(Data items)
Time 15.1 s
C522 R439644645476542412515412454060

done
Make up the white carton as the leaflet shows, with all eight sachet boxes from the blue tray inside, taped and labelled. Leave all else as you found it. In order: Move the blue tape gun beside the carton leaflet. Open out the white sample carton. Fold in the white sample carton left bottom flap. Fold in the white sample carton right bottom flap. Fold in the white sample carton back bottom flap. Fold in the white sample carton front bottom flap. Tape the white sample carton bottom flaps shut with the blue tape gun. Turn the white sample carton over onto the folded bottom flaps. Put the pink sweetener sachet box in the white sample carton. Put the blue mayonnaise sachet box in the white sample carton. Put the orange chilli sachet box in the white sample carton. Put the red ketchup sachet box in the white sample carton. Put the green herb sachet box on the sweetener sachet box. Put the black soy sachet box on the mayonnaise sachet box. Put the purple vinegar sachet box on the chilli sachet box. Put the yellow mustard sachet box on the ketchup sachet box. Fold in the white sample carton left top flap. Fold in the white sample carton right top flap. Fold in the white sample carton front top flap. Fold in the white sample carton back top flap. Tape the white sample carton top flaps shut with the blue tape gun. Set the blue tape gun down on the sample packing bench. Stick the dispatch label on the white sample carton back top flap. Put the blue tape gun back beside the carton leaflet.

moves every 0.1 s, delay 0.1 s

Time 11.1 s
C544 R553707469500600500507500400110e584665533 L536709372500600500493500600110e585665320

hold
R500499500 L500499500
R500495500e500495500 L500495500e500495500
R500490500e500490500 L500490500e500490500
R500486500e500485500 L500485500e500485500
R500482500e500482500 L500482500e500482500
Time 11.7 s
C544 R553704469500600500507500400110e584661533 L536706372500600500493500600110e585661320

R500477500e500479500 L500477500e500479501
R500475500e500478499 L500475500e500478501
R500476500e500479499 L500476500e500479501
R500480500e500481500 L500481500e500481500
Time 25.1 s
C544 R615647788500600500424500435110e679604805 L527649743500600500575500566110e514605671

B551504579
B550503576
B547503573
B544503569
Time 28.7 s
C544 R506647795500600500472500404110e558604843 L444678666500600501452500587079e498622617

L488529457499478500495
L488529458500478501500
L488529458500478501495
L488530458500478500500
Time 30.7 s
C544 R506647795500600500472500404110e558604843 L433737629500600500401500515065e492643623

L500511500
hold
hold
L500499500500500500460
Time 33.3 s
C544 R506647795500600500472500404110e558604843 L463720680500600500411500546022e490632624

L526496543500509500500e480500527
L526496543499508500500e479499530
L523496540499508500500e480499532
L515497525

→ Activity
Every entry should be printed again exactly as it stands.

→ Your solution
Time 15.1 s
C522 R439644645476542412515412454060

done
Make up the white carton as the leaflet shows, with all eight sachet boxes from the blue tray inside, taped and labelled. Leave all else as you found it. In order: Move the blue tape gun beside the carton leaflet. Open out the white sample carton. Fold in the white sample carton left bottom flap. Fold in the white sample carton right bottom flap. Fold in the white sample carton back bottom flap. Fold in the white sample carton front bottom flap. Tape the white sample carton bottom flaps shut with the blue tape gun. Turn the white sample carton over onto the folded bottom flaps. Put the pink sweetener sachet box in the white sample carton. Put the blue mayonnaise sachet box in the white sample carton. Put the orange chilli sachet box in the white sample carton. Put the red ketchup sachet box in the white sample carton. Put the green herb sachet box on the sweetener sachet box. Put the black soy sachet box on the mayonnaise sachet box. Put the purple vinegar sachet box on the chilli sachet box. Put the yellow mustard sachet box on the ketchup sachet box. Fold in the white sample carton left top flap. Fold in the white sample carton right top flap. Fold in the white sample carton front top flap. Fold in the white sample carton back top flap. Tape the white sample carton top flaps shut with the blue tape gun. Set the blue tape gun down on the sample packing bench. Stick the dispatch label on the white sample carton back top flap. Put the blue tape gun back beside the carton leaflet.

moves every 0.1 s, delay 0.1 s

Time 11.1 s
C544 R553707469500600500507500400110e584665533 L536709372500600500493500600110e585665320

hold
R500499500 L500499500
R500495500e500495500 L500495500e500495500
R500490500e500490500 L500490500e500490500
R500486500e500485500 L500485500e500485500
R500482500e500482500 L500482500e500482500
Time 11.7 s
C544 R553704469500600500507500400110e584661533 L536706372500600500493500600110e585661320

R500477500e500479500 L500477500e500479501
R500475500e500478499 L500475500e500478501
R500476500e500479499 L500476500e500479501
R500480500e500481500 L500481500e500481500
Time 25.1 s
C544 R615647788500600500424500435110e679604805 L527649743500600500575500566110e514605671

B551504579
B550503576
B547503573
B544503569
Time 28.7 s
C544 R506647795500600500472500404110e558604843 L444678666500600501452500587079e498622617

L488529457499478500495
L488529458500478501500
L488529458500478501495
L488530458500478500500
Time 30.7 s
C544 R506647795500600500472500404110e558604843 L433737629500600500401500515065e492643623

L500511500
hold
hold
L500499500500500500460
Time 33.3 s
C544 R506647795500600500472500404110e558604843 L463720680500600500411500546022e490632624

L526496543500509500500e480500527
L526496543499508500500e479499530
L523496540499508500500e480499532
L515497525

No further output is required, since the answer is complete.